The smell of burnt rubber and metal crept in, but was not harsh and the plane kept moving forward without cracking and then it came to a stop. Fire engines descended on the plane.

“There is no fire,” the attendants said.

(Later, on the news, I would see that indeed the tires had caught on fire, but there was nothing that prompted the Fire Department to spray us down.)

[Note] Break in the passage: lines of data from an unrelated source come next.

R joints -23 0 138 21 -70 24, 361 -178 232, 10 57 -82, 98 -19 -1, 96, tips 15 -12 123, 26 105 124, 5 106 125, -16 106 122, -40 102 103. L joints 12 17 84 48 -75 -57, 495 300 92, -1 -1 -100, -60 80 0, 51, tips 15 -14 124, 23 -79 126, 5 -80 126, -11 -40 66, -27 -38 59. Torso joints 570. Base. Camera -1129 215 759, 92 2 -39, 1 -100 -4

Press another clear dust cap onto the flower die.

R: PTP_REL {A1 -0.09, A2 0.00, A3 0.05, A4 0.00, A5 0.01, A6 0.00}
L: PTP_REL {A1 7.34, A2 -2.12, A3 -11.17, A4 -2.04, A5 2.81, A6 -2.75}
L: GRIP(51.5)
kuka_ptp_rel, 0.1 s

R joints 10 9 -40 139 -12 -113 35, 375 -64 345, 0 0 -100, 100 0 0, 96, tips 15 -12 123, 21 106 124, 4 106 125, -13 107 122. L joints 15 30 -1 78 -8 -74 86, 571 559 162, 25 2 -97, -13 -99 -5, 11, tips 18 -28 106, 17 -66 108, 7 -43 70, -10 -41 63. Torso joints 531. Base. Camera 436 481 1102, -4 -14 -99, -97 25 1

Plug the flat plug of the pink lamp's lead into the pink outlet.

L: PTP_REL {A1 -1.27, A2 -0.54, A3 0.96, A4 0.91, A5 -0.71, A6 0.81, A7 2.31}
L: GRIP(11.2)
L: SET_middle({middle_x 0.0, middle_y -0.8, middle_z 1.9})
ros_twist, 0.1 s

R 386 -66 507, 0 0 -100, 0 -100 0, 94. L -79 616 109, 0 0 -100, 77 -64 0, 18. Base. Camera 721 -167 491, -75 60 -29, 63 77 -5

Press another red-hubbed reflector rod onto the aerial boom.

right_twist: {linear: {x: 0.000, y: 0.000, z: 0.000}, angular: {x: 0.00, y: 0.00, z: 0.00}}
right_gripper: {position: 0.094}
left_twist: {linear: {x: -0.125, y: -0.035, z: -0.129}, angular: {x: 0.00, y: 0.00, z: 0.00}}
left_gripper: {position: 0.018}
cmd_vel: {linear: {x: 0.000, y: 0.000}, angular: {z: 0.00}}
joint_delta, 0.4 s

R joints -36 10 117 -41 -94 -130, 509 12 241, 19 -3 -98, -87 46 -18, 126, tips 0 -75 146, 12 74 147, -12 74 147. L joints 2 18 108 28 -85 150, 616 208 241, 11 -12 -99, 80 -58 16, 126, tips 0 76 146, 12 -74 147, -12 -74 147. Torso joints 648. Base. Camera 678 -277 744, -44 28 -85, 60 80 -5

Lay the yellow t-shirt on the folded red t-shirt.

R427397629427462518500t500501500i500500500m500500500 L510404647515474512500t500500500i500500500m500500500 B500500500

The cabin burst into tremendous cheering, high fives and laughter as all realized the captain and crew had done a genius job in escaping death. I thanked God we had survived! I called my wife and said I was safe and alive and I loved her and my son, Everette. All she could hear was yelling in the background and did not know what had happened. Her earlier text had been a love message sent precisely at the time I was trying to send them telepathic love. I told her to turn on the news. That’s where they saw the flight fiasco I had just been through. We were all allowed to walk off the plane with our luggage and were brought to an area where we were given options, another flight to New York from Long Beach, a hotel or medical assistance. I wasn’t in the mood to go to New York and it was evident where my priorities were. Get home to my family. Two hours later, after drug and bomb sniffing dogs checked every bag on the tarmac, I got into a car and went home. It all felt like a bad reality show, a dream that could be dismissed. When I got home I hugged my wife and kid hard because I was lucky that I could still be in their life. We watched the news and I saw what everyone else had been seeing and that’s when it became more frightening. It all began to sink in. It truly was scarier after the event than it had ever been during it. DirecTV on the flight really made it a horrific experience. We were the reality show within the reality show.

I thank God, but simply it was patience, calm, serenity, prayer, optimism and a great pilot and crew that got us through it.